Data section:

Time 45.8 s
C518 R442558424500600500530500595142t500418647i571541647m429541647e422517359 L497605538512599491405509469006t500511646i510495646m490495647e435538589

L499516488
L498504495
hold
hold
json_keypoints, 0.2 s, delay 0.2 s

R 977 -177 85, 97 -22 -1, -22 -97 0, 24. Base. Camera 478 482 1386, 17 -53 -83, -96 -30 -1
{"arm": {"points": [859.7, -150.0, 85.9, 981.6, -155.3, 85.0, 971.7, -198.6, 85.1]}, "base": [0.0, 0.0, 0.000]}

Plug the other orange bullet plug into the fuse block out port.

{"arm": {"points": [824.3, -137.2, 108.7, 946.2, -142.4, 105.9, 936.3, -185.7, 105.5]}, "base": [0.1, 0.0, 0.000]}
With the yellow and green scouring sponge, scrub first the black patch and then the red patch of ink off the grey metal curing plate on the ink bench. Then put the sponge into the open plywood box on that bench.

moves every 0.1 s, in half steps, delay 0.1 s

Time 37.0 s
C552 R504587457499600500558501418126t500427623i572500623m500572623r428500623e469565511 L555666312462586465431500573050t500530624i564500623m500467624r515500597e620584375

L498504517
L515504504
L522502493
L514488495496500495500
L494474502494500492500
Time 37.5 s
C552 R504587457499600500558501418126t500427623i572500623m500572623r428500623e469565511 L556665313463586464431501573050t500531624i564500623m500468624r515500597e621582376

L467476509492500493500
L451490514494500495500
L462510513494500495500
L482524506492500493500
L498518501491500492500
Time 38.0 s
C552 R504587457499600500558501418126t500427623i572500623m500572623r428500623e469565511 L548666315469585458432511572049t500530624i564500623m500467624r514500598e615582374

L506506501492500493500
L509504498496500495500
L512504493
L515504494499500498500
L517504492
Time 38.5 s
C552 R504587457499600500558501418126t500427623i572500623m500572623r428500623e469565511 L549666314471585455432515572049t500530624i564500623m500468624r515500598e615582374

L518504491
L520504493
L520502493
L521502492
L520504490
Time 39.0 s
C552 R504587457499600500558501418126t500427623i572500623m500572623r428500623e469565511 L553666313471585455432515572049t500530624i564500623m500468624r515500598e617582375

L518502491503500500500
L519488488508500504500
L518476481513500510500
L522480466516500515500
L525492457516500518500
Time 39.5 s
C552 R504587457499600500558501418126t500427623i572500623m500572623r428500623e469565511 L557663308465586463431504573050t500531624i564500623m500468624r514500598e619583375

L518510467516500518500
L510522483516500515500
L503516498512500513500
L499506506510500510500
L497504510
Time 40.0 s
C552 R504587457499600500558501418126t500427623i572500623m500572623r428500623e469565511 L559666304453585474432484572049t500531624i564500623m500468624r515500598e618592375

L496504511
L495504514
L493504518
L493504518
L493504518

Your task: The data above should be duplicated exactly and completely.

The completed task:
Time 45.8 s
C518 R442558424500600500530500595142t500418647i571541647m429541647e422517359 L497605538512599491405509469006t500511646i510495646m490495647e435538589

L499516488
L498504495
hold
hold
json_keypoints, 0.2 s, delay 0.2 s

R 977 -177 85, 97 -22 -1, -22 -97 0, 24. Base. Camera 478 482 1386, 17 -53 -83, -96 -30 -1
{"arm": {"points": [859.7, -150.0, 85.9, 981.6, -155.3, 85.0, 971.7, -198.6, 85.1]}, "base": [0.0, 0.0, 0.000]}

Plug the other orange bullet plug into the fuse block out port.

{"arm": {"points": [824.3, -137.2, 108.7, 946.2, -142.4, 105.9, 936.3, -185.7, 105.5]}, "base": [0.1, 0.0, 0.000]}
With the yellow and green scouring sponge, scrub first the black patch and then the red patch of ink off the grey metal curing plate on the ink bench. Then put the sponge into the open plywood box on that bench.

moves every 0.1 s, in half steps, delay 0.1 s

Time 37.0 s
C552 R504587457499600500558501418126t500427623i572500623m500572623r428500623e469565511 L555666312462586465431500573050t500530624i564500623m500467624r515500597e620584375

L498504517
L515504504
L522502493
L514488495496500495500
L494474502494500492500
Time 37.5 s
C552 R504587457499600500558501418126t500427623i572500623m500572623r428500623e469565511 L556665313463586464431501573050t500531624i564500623m500468624r515500597e621582376

L467476509492500493500
L451490514494500495500
L462510513494500495500
L482524506492500493500
L498518501491500492500
Time 38.0 s
C552 R504587457499600500558501418126t500427623i572500623m500572623r428500623e469565511 L548666315469585458432511572049t500530624i564500623m500467624r514500598e615582374

L506506501492500493500
L509504498496500495500
L512504493
L515504494499500498500
L517504492
Time 38.5 s
C552 R504587457499600500558501418126t500427623i572500623m500572623r428500623e469565511 L549666314471585455432515572049t500530624i564500623m500468624r515500598e615582374

L518504491
L520504493
L520502493
L521502492
L520504490
Time 39.0 s
C552 R504587457499600500558501418126t500427623i572500623m500572623r428500623e469565511 L553666313471585455432515572049t500530624i564500623m500468624r515500598e617582375

L518502491503500500500
L519488488508500504500
L518476481513500510500
L522480466516500515500
L525492457516500518500
Time 39.5 s
C552 R504587457499600500558501418126t500427623i572500623m500572623r428500623e469565511 L557663308465586463431504573050t500531624i564500623m500468624r514500598e619583375

L518510467516500518500
L510522483516500515500
L503516498512500513500
L499506506510500510500
L497504510
Time 40.0 s
C552 R504587457499600500558501418126t500427623i572500623m500572623r428500623e469565511 L559666304453585474432484572049t500531624i564500623m500468624r515500598e618592375

L496504511
L495504514
L493504518
L493504518
L493504518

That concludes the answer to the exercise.